Parte infatti, la raccolta fondi di Legacoop per sostenere i 22 centri anti-violenza accreditati in Toscana che, attraverso sportelli di ascolto, servizi, case rifugio e di seconda accoglienza, ogni giorno mettono al sicuro e aiutano le donne e i loro bambini a uscire dalla spirale della violenza.


Inoltre, nei 27 Coop.fi con forneria interna, si aggiunge anche il 5% del ricavato dalla vendita del pane cento per cento da farina toscana, coltivata senza l’uso di glifosato.
Tutti i prodotti saranno segnalati nei punti vendita, con appositi allestimenti.

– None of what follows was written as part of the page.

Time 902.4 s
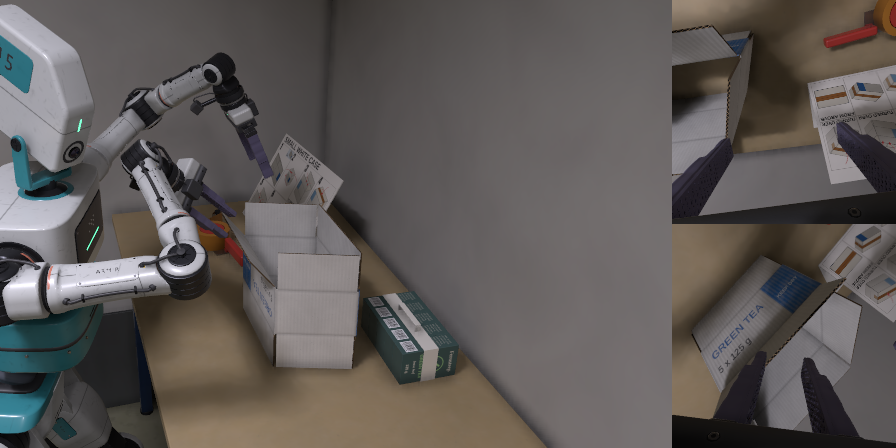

Ma oltre al sostegno economico ai centri antiviolenza, le Cooperative si impegnano per sensibilizzare tutti i cittadini rispetto al tema della violenza di genere e per diffondere le modalità per chiedere aiuto per le vittime. Visto che i supermercati sono luoghi della quotidianità, frequentati da tutti, possono anche aprire una porta sulla libertà per tante, troppe, donne che vivono in situazioni di violenza e di abusi. Questo il principio alla base delle iniziative di sensibilizzazione delle Cooperative.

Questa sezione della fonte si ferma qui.